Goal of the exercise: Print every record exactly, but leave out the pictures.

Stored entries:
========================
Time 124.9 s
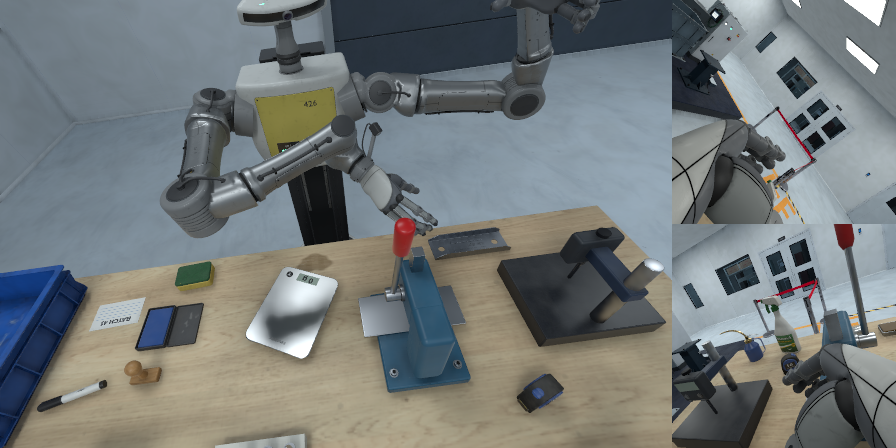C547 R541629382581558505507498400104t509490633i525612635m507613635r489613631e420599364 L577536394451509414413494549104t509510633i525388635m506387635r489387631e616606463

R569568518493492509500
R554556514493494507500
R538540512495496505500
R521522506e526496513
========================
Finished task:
Time 124.9 s
C547 R541629382581558505507498400104t509490633i525612635m507613635r489613631e420599364 L577536394451509414413494549104t509510633i525388635m506387635r489387631e616606463

R569568518493492509500
R554556514493494507500
R538540512495496505500
R521522506e526496513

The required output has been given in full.